Authored by guraypp on Jul 19 2023, 1:24 AM.

Details

Summary

The Op creates a tensor map descriptor object representing tiled memory region. The descriptor is used by Tensor Memory Access (TMA). The tensor is the source tensor to be tiled. The boxDimensions is the size of the tiled memory region in each dimension.

The pattern here lowers tma.create.descriptor to a runtime function call that eventually calls calls CUDA Driver's cuTensorMapEncodeTiled. For more information see below:
https://docs.nvidia.com/cuda/cuda-driver-api/group__CUDA__TENSOR__MEMORY.html

Depends on D155453

Diff Detail

Event Timeline

guraypp created this revision.Jul 19 2023, 1:24 AM
Herald added a reviewer: dcaballe. · View Herald Transcript
Herald added a project: Restricted Project. · View Herald Transcript
guraypp requested review of this revision.Jul 19 2023, 1:24 AM

Generally looks good, thanks for adding this!

Qq on the dependency on gpu.alloc_managed.
It seems to me the managed alloc is hidden within the tma.create_descriptor op and you would only need a tma.destroy_descriptor to free the underlying memory?
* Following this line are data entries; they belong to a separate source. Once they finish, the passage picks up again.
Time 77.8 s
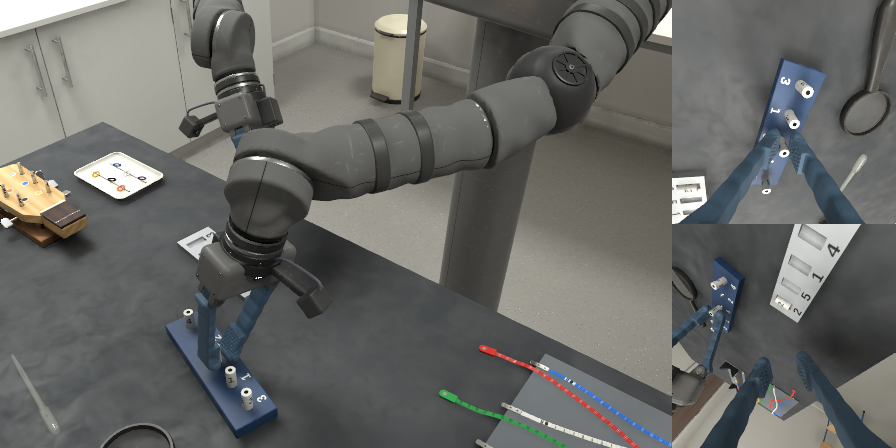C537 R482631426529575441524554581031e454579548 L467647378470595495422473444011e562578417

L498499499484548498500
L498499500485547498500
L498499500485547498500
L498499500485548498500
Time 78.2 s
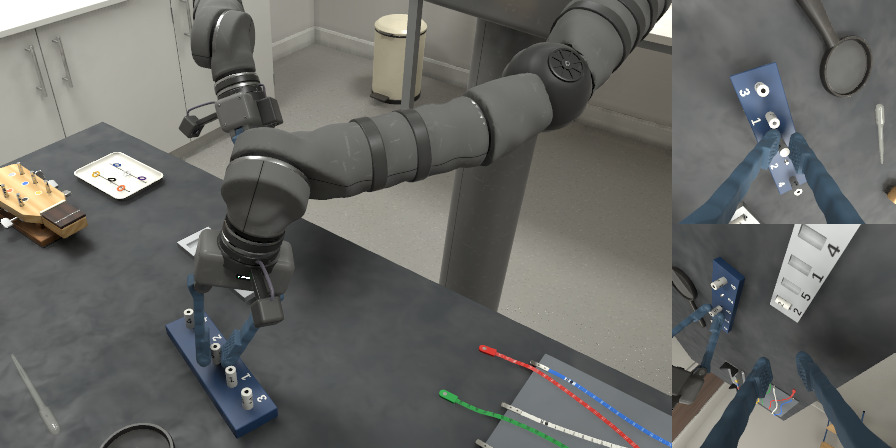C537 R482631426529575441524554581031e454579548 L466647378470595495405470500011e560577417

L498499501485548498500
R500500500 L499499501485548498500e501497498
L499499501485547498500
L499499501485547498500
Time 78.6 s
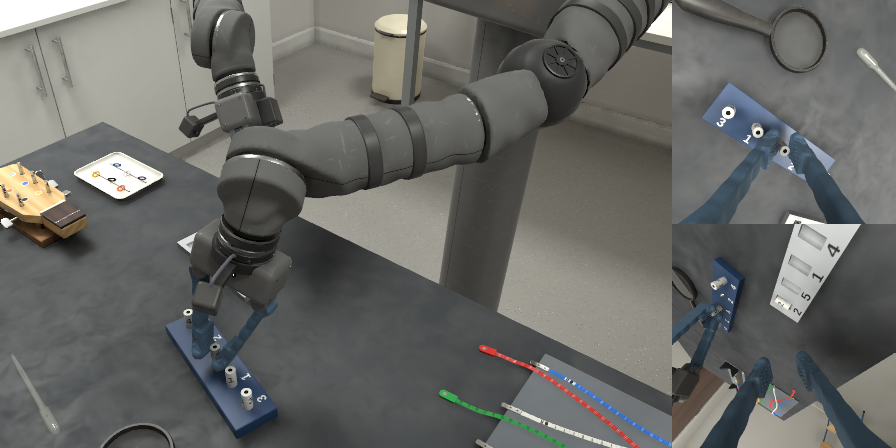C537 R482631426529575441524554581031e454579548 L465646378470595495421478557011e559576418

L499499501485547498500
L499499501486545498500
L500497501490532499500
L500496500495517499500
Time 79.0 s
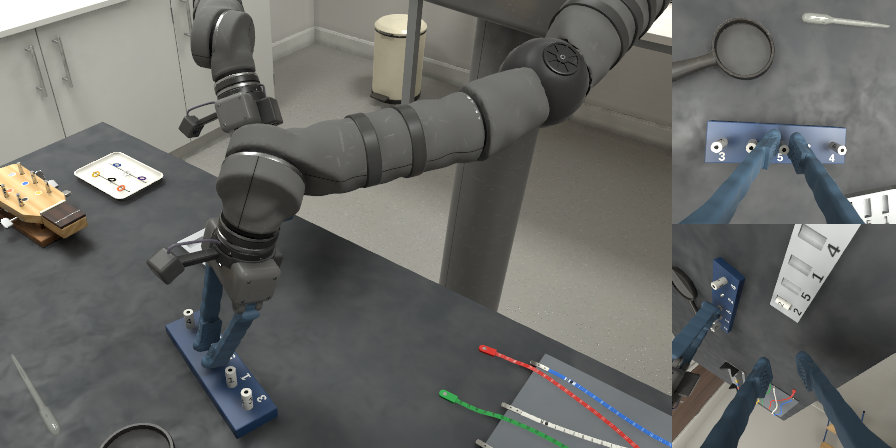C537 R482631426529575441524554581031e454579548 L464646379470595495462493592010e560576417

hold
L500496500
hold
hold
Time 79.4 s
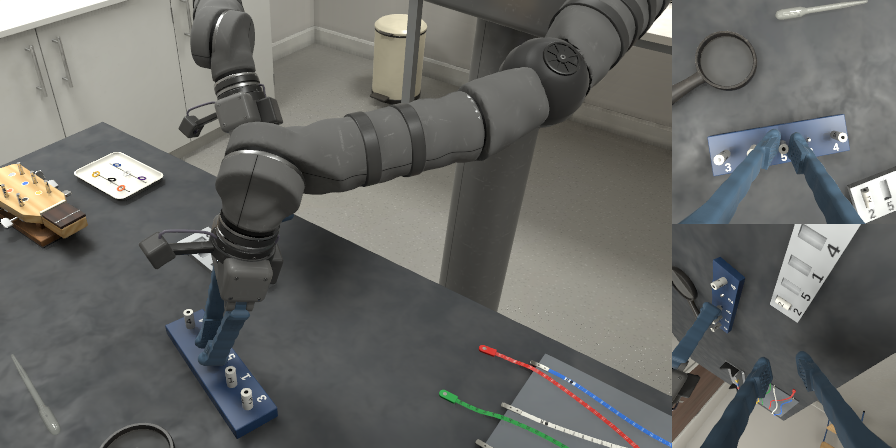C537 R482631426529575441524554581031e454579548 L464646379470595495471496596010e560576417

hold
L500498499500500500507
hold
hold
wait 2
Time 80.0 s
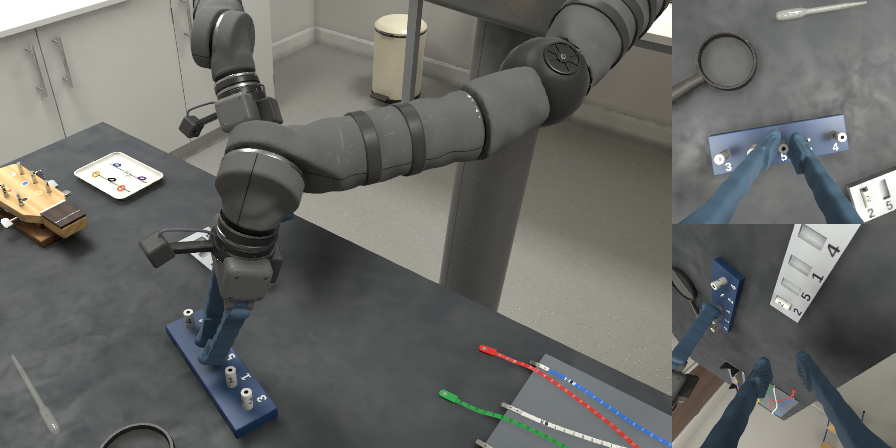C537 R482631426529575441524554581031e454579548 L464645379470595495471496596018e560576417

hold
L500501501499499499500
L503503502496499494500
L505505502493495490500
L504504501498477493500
Do you anticipate actually needing this gpu.alloc_managed op for other use cases?

Qq on the dependency on gpu.alloc_managed.
It seems to me the managed alloc is hidden within the tma.create_descriptor op

I hid for the sake of simplicity. I can also call cuMemAlloc + cuMemCpy. I can do that to break the dependency.
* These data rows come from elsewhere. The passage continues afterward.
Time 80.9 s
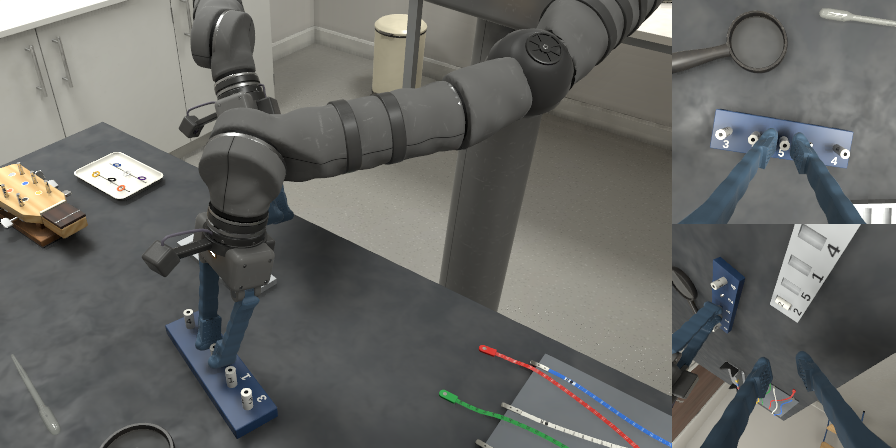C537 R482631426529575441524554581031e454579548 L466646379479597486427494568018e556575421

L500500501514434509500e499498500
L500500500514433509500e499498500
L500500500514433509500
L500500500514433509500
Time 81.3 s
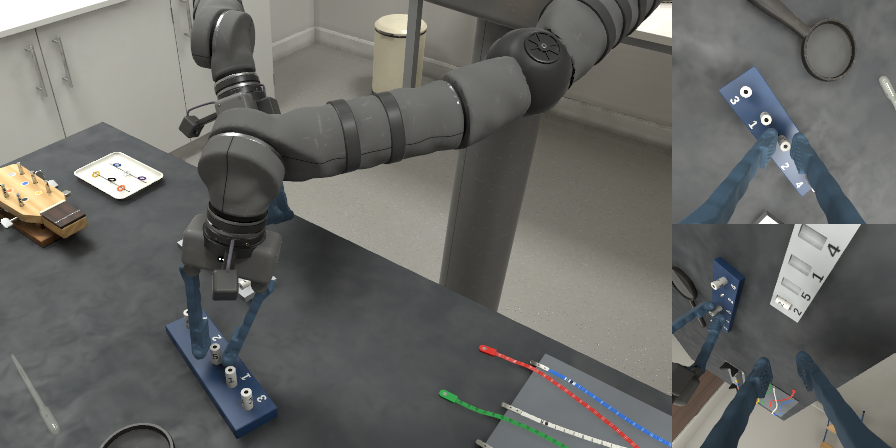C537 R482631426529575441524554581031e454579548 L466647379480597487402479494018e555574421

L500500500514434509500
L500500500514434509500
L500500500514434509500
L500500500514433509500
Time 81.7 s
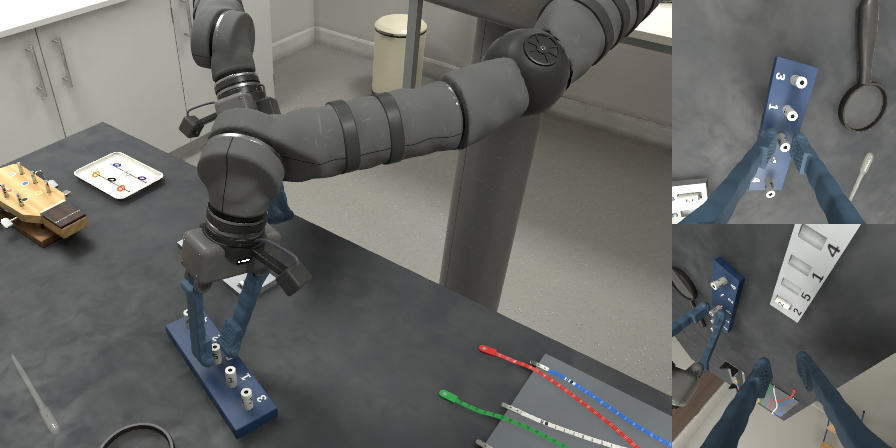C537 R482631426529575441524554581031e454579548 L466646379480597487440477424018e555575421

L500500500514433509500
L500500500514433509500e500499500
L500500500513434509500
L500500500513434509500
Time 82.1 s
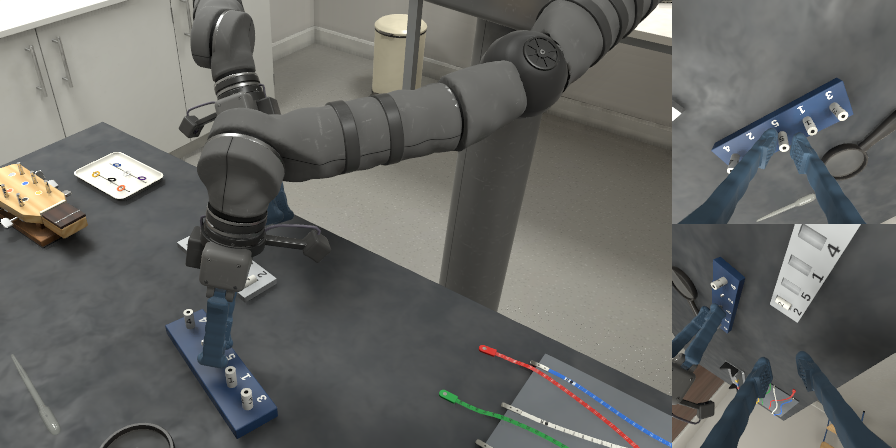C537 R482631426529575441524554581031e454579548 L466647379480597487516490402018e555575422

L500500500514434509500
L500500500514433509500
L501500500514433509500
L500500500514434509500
and you would only need a tma.destroy_descriptor to free the underlying memory?

That's right, there is need for tma.destroy_descriptor Op with/without managed memory. Thanks for bringing that up!

Do you anticipate actually needing this gpu.alloc_managed op for other use cases?
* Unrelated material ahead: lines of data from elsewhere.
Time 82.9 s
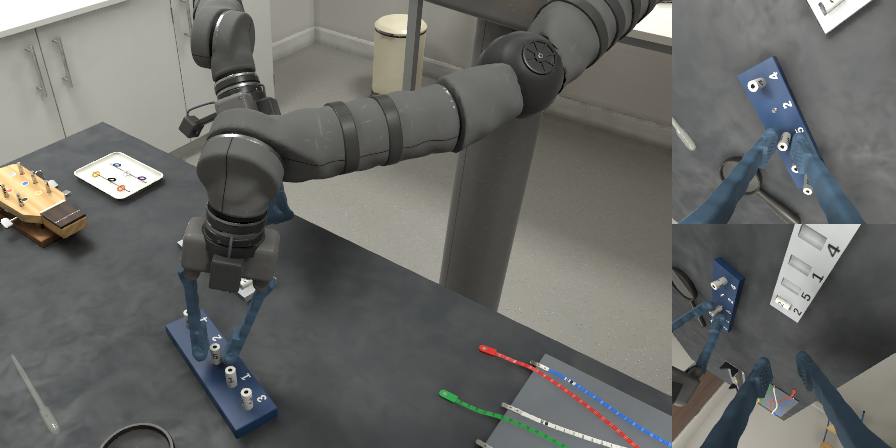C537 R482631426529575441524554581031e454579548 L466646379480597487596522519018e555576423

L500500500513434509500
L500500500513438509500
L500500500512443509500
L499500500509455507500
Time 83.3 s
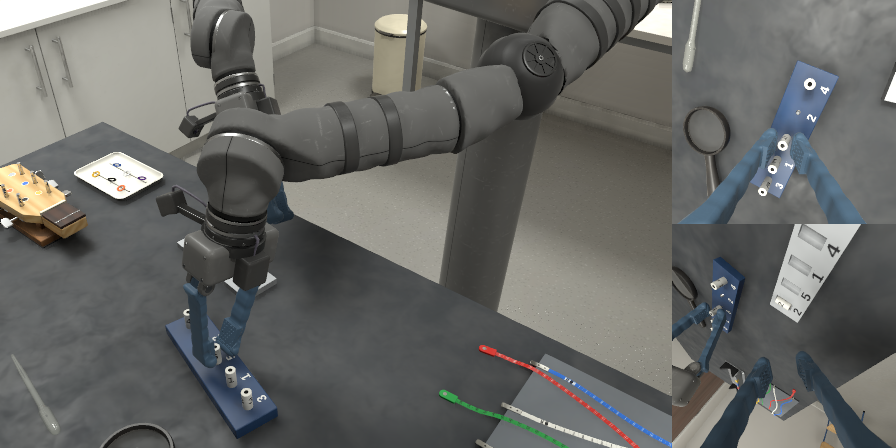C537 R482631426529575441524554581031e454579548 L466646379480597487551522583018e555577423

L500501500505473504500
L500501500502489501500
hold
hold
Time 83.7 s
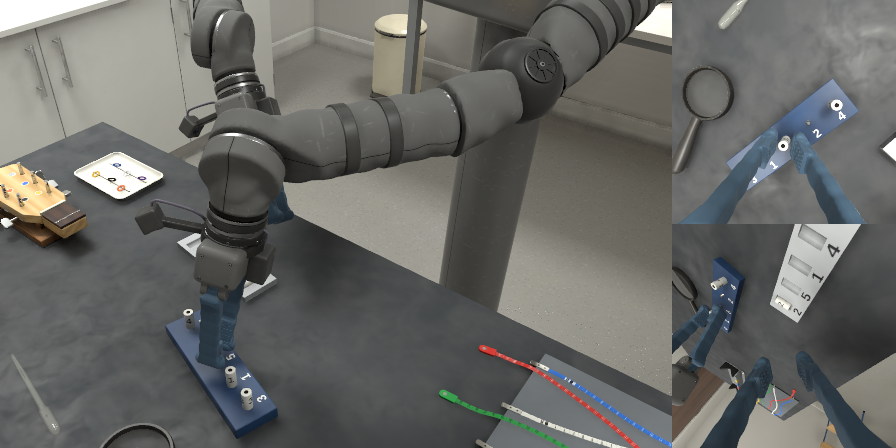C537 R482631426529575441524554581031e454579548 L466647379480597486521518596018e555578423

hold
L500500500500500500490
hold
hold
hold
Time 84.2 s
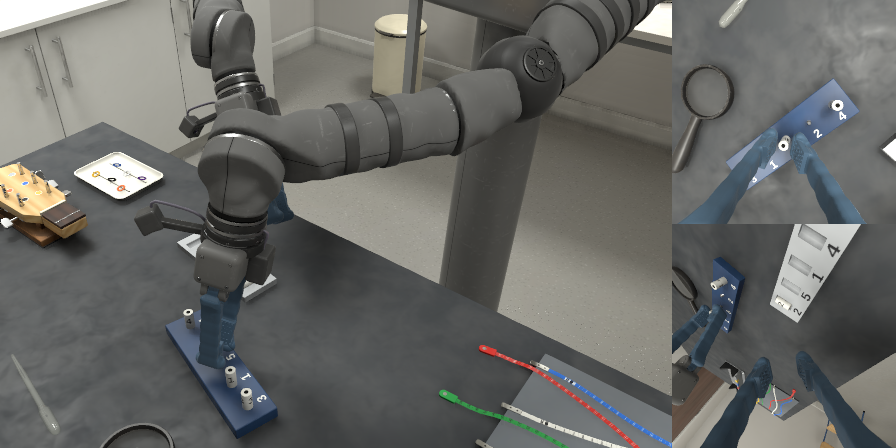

Managed memory is easy. I like using it when writing IR by hand. It performs as well as manual sync copy if program copies data in the beginning and copies back in the end. Because NVIDIA GPUs have page migration, the hardware keeps pages and has TLBs to cache pages.
It causes thrashing when there are copies between kernels. It's possible to alleviate this with cudaMemAdvise. Also, cudaMemPrefetchAsync can be used to catch the same performance as manul asyncronus copy.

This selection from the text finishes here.